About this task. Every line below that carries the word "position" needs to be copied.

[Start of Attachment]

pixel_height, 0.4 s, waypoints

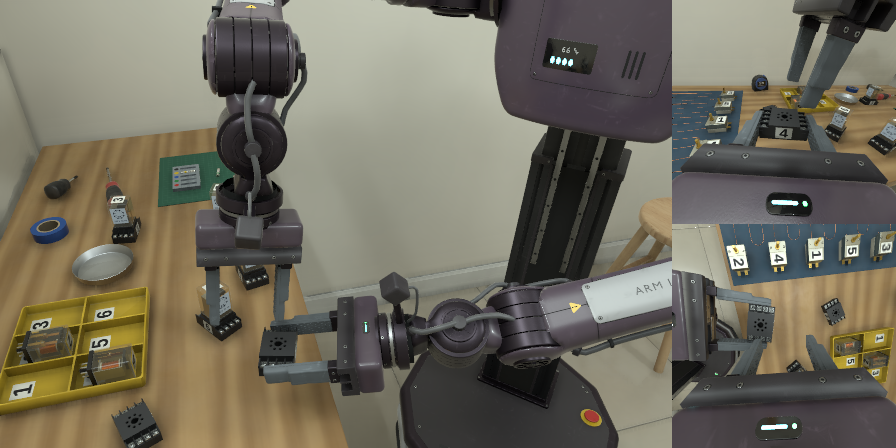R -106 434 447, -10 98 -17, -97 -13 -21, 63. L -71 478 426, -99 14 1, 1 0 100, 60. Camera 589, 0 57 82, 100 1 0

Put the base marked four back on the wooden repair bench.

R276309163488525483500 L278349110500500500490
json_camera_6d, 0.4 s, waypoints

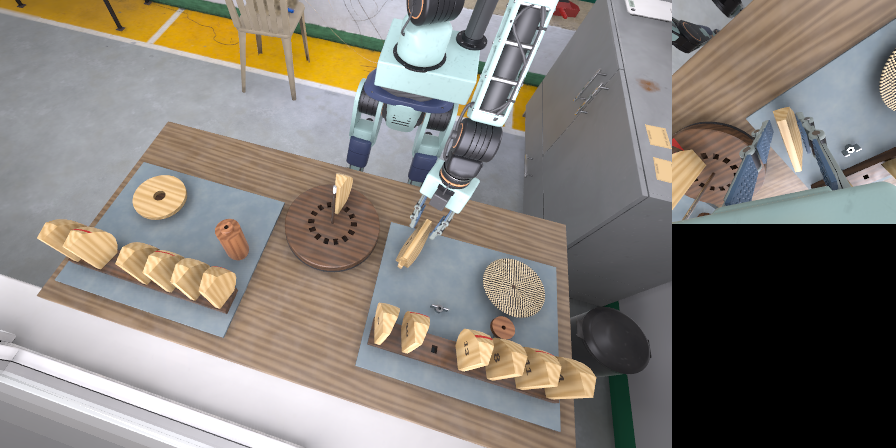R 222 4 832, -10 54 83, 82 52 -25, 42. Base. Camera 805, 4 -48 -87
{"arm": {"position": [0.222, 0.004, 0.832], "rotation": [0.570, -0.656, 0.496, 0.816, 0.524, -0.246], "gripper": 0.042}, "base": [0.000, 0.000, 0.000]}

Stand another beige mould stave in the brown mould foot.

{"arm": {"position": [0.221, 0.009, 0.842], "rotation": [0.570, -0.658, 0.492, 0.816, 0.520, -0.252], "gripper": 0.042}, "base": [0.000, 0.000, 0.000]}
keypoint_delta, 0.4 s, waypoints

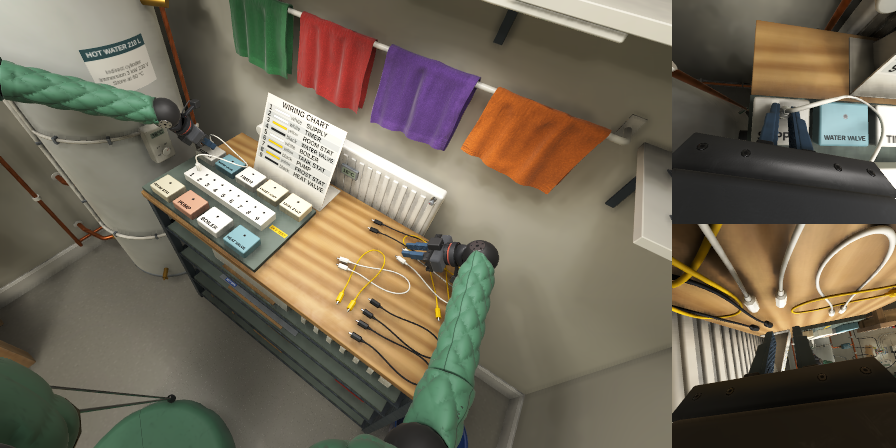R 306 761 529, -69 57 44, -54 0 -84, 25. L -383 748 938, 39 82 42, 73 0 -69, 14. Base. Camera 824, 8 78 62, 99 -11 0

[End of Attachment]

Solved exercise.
{"arm": {"position": [0.222, 0.004, 0.832], "rotation": [0.570, -0.656, 0.496, 0.816, 0.524, -0.246], "gripper": 0.042}, "base": [0.000, 0.000, 0.000]}
{"arm": {"position": [0.221, 0.009, 0.842], "rotation": [0.570, -0.658, 0.492, 0.816, 0.520, -0.252], "gripper": 0.042}, "base": [0.000, 0.000, 0.000]}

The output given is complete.